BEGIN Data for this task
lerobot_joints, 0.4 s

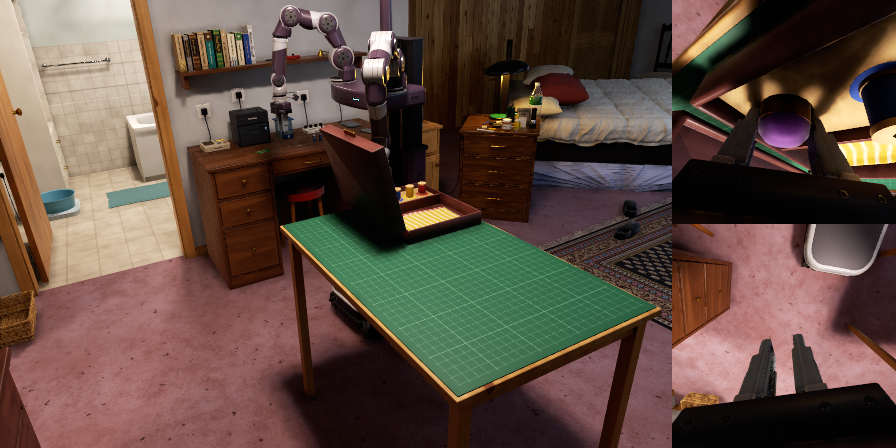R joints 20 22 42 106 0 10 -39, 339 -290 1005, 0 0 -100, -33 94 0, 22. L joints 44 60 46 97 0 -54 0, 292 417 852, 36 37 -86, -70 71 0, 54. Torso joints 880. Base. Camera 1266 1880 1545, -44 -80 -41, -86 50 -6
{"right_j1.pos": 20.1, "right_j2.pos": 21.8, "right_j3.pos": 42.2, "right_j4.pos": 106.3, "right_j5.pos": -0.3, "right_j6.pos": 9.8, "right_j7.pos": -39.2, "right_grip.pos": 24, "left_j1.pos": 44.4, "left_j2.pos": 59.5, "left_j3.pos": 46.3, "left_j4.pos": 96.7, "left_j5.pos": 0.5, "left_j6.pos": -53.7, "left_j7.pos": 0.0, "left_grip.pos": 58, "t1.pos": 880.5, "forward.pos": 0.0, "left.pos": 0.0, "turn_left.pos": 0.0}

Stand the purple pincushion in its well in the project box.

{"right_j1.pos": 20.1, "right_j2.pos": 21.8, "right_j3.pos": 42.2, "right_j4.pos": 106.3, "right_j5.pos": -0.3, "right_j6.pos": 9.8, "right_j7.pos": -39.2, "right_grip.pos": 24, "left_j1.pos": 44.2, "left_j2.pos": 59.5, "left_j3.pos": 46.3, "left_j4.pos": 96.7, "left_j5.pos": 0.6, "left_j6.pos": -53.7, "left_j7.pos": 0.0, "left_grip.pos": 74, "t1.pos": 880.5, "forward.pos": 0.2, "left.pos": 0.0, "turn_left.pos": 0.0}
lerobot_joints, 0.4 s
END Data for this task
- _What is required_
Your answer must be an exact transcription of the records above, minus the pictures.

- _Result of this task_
lerobot_joints, 0.4 s

R joints 20 22 42 106 0 10 -39, 339 -290 1005, 0 0 -100, -33 94 0, 22. L joints 44 60 46 97 0 -54 0, 292 417 852, 36 37 -86, -70 71 0, 54. Torso joints 880. Base. Camera 1266 1880 1545, -44 -80 -41, -86 50 -6
{"right_j1.pos": 20.1, "right_j2.pos": 21.8, "right_j3.pos": 42.2, "right_j4.pos": 106.3, "right_j5.pos": -0.3, "right_j6.pos": 9.8, "right_j7.pos": -39.2, "right_grip.pos": 24, "left_j1.pos": 44.4, "left_j2.pos": 59.5, "left_j3.pos": 46.3, "left_j4.pos": 96.7, "left_j5.pos": 0.5, "left_j6.pos": -53.7, "left_j7.pos": 0.0, "left_grip.pos": 58, "t1.pos": 880.5, "forward.pos": 0.0, "left.pos": 0.0, "turn_left.pos": 0.0}

Stand the purple pincushion in its well in the project box.

{"right_j1.pos": 20.1, "right_j2.pos": 21.8, "right_j3.pos": 42.2, "right_j4.pos": 106.3, "right_j5.pos": -0.3, "right_j6.pos": 9.8, "right_j7.pos": -39.2, "right_grip.pos": 24, "left_j1.pos": 44.2, "left_j2.pos": 59.5, "left_j3.pos": 46.3, "left_j4.pos": 96.7, "left_j5.pos": 0.6, "left_j6.pos": -53.7, "left_j7.pos": 0.0, "left_grip.pos": 74, "t1.pos": 880.5, "forward.pos": 0.2, "left.pos": 0.0, "turn_left.pos": 0.0}
lerobot_joints, 0.4 s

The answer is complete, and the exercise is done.